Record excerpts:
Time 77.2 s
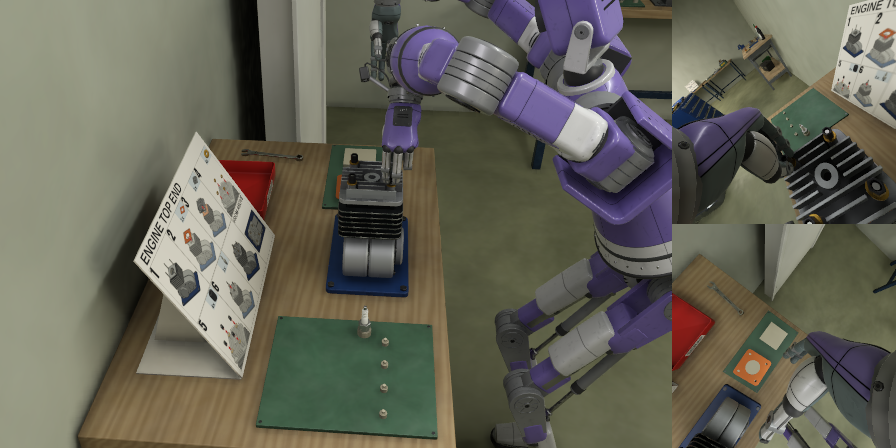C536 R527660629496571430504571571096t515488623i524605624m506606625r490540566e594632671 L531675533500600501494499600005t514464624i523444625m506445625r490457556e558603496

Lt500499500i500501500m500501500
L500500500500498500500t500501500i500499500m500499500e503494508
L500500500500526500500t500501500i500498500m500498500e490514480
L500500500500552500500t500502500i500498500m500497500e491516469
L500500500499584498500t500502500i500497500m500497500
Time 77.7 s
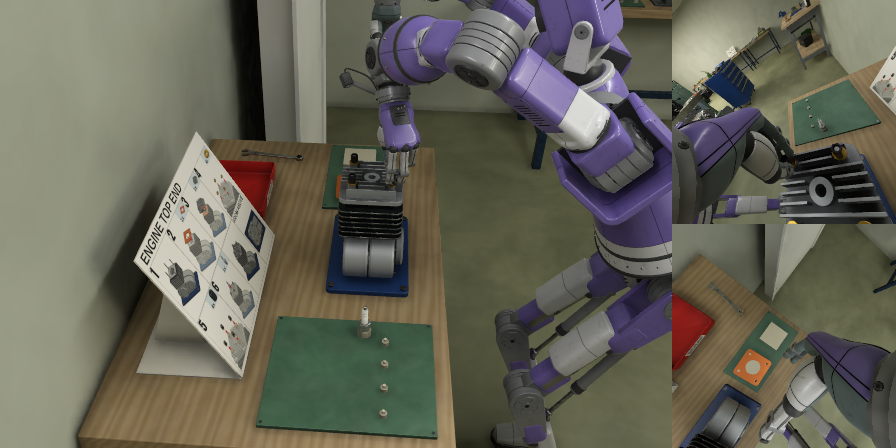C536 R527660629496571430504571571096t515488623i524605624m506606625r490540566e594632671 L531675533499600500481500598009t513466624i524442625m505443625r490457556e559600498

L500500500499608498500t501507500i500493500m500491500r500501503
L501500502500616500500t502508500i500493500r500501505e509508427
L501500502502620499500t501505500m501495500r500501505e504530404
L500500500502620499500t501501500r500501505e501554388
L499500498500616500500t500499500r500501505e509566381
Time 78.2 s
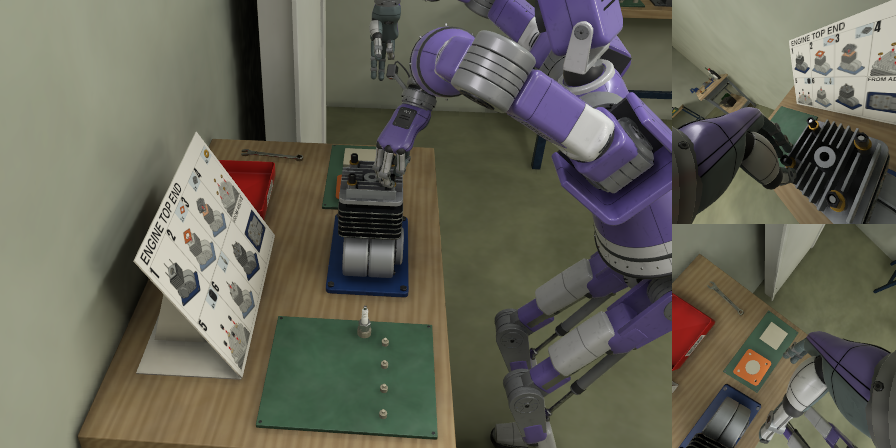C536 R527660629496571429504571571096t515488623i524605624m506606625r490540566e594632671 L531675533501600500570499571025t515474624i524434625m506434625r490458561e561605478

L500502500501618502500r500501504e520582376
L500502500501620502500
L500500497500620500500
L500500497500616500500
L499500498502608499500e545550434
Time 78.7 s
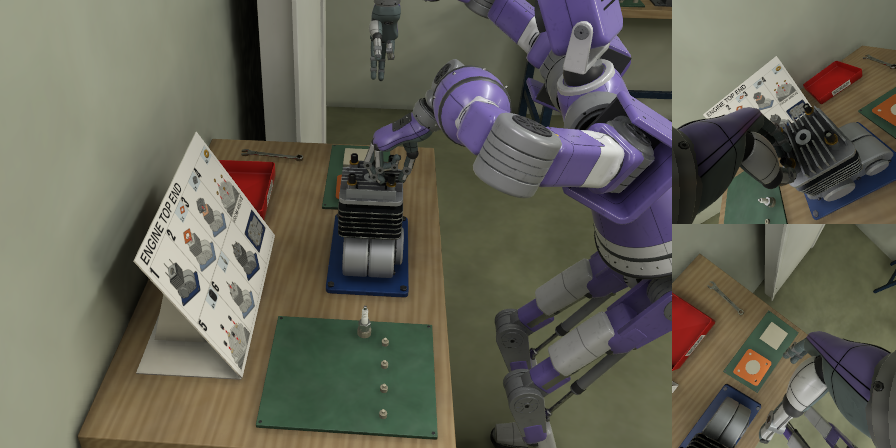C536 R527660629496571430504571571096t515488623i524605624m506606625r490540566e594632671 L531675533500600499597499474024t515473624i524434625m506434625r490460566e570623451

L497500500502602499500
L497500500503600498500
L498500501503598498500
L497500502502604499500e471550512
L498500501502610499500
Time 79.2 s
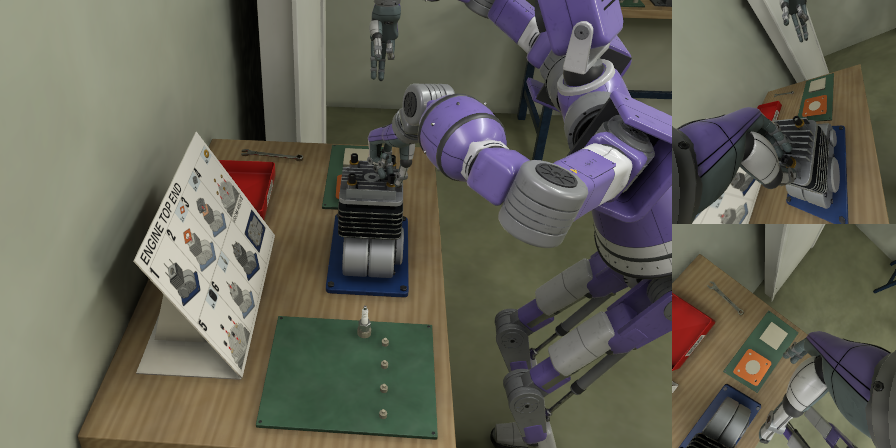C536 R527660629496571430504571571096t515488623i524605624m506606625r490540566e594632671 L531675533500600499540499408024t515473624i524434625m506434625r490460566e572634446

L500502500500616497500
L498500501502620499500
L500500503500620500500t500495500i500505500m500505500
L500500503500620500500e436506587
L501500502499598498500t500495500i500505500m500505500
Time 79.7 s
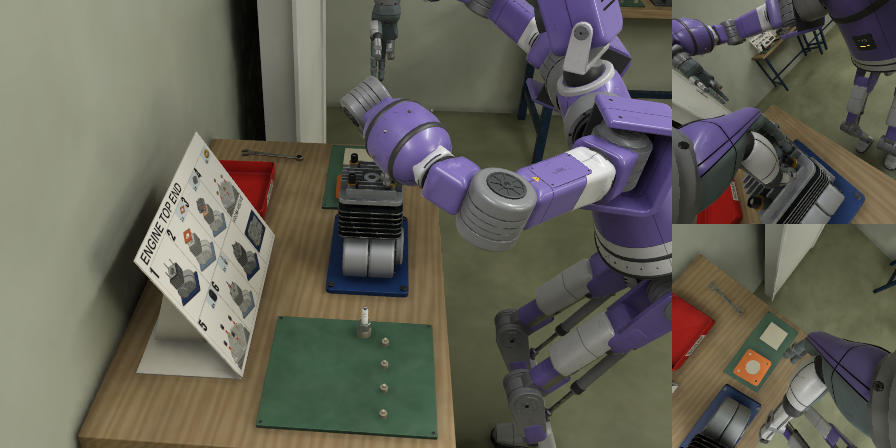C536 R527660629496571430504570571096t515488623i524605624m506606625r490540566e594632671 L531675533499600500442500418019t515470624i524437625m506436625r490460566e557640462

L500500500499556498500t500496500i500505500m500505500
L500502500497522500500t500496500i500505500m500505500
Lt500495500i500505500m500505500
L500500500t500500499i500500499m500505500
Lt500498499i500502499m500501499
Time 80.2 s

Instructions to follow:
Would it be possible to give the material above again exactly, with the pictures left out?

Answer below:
Time 77.2 s
C536 R527660629496571430504571571096t515488623i524605624m506606625r490540566e594632671 L531675533500600501494499600005t514464624i523444625m506445625r490457556e558603496

Lt500499500i500501500m500501500
L500500500500498500500t500501500i500499500m500499500e503494508
L500500500500526500500t500501500i500498500m500498500e490514480
L500500500500552500500t500502500i500498500m500497500e491516469
L500500500499584498500t500502500i500497500m500497500
Time 77.7 s
C536 R527660629496571430504571571096t515488623i524605624m506606625r490540566e594632671 L531675533499600500481500598009t513466624i524442625m505443625r490457556e559600498

L500500500499608498500t501507500i500493500m500491500r500501503
L501500502500616500500t502508500i500493500r500501505e509508427
L501500502502620499500t501505500m501495500r500501505e504530404
L500500500502620499500t501501500r500501505e501554388
L499500498500616500500t500499500r500501505e509566381
Time 78.2 s
C536 R527660629496571429504571571096t515488623i524605624m506606625r490540566e594632671 L531675533501600500570499571025t515474624i524434625m506434625r490458561e561605478

L500502500501618502500r500501504e520582376
L500502500501620502500
L500500497500620500500
L500500497500616500500
L499500498502608499500e545550434
Time 78.7 s
C536 R527660629496571430504571571096t515488623i524605624m506606625r490540566e594632671 L531675533500600499597499474024t515473624i524434625m506434625r490460566e570623451

L497500500502602499500
L497500500503600498500
L498500501503598498500
L497500502502604499500e471550512
L498500501502610499500
Time 79.2 s
C536 R527660629496571430504571571096t515488623i524605624m506606625r490540566e594632671 L531675533500600499540499408024t515473624i524434625m506434625r490460566e572634446

L500502500500616497500
L498500501502620499500
L500500503500620500500t500495500i500505500m500505500
L500500503500620500500e436506587
L501500502499598498500t500495500i500505500m500505500
Time 79.7 s
C536 R527660629496571430504570571096t515488623i524605624m506606625r490540566e594632671 L531675533499600500442500418019t515470624i524437625m506436625r490460566e557640462

L500500500499556498500t500496500i500505500m500505500
L500502500497522500500t500496500i500505500m500505500
Lt500495500i500505500m500505500
L500500500t500500499i500500499m500505500
Lt500498499i500502499m500501499
Time 80.2 s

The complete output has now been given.